April Arrowood - Admissions Counselor

April is an Arizona native and received a double major in Communications and Spanish Literature from the University of Arizona. She studied abroad in Alcalá de Henares, Spain (about 30 minutes outside Madrid). When she’s not planning her next travel adventure, she enjoys spending time outdoors hiking, boating, and off-roading in her Jeep!

How did you originally get connected to CEA Study Abroad?

I stumbled upon CEA Study Abroad during a job search and previously had no idea there was a study abroad provider located in Phoenix. The Admissions Counselor job was posted, I applied, and the rest is history!

You studied abroad in Spain as a student at the University of Arizona, what did you learn from your experience that has helped you in your role with CEA Study Abroad? How did your time abroad serve as a catalyst for your work in international education?

View of Rome from the cupola of St. Peters Basilica, Vatican City

Overlooking Rome from the cupola of St. Peter’s Basilica, Vatican City

There are a lot of decisions students make as they start their study abroad preparations from picking a program, to choosing classes, and figuring out funding. It can be easy for students to feel overwhelmed, but I can share my experiences and insight to help make their planning more seamless.

As they say, once you get the travel bug there’s no turning back. I realized working in international education would be a great way to help students begin the same journey I did years ago with my passion for traveling, experiencing new cultures, and meeting new people lighting the way.

Study abroad is a decision that forever impacts our lives academically, professionally, and personally.

What does an average day look like as Admissions Counselor?

Admissions Counselors guide students through the initial planning process, from the time they express interest in CEA programs until they apply. We do this through advising on which programs may be the best fit based on a student’s academic goals, personal interests, or both! In addition, we provide recommendations on how they will start planning with their university, such as discussing credit and financial aid transfer. 

Since we’re in Phoenix, our day to day job includes advising by phone, email, chat, and texting. We stay busy communicating with students all day long! Once a student picks their program and applies, they then transition to one of our location specific Site Specialists who they’ll then work with until they leave!

Your academic background is in Communication and Spanish, how are you able to apply this knowledge and these language skills to your role as Admissions Counselor?

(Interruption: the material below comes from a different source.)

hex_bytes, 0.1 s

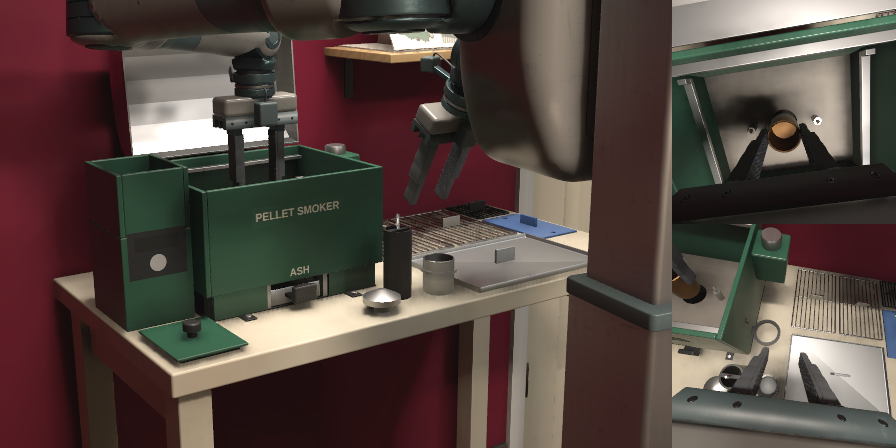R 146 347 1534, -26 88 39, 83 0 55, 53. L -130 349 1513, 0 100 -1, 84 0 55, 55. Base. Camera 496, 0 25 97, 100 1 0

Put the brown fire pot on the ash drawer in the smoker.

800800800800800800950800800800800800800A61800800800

Talking with students on the phone requires a lot of listening skills to tune in to non-verbal cues. Quite a bit can be gathered from someone’s tone, from interest level in a program, to whether or not they're understanding all the information given (and there's a lot)! I don't use Spanish in my role on daily basis, but given my language background I have a lot of recommendations for language driven students.

Eating frog legs in Aix-en-Provence, France

Frog legs anyone? Giving them a try with Fall 2014 CEA Aix-en-Provence students!

What are the typical characteristics of students who apply to study abroad with CEA?

There are many types of student personalities but they all share a common interest in traveling and adventure. They are hoping to gain independence while abroad and grow from their experience.

What makes an applicant stand out?

An applicant that stands out is a self-starter, organized, and driven to planning for their program. They ask questions and do research to ensure they are choosing the right program based on what they are looking to achieve from study abroad.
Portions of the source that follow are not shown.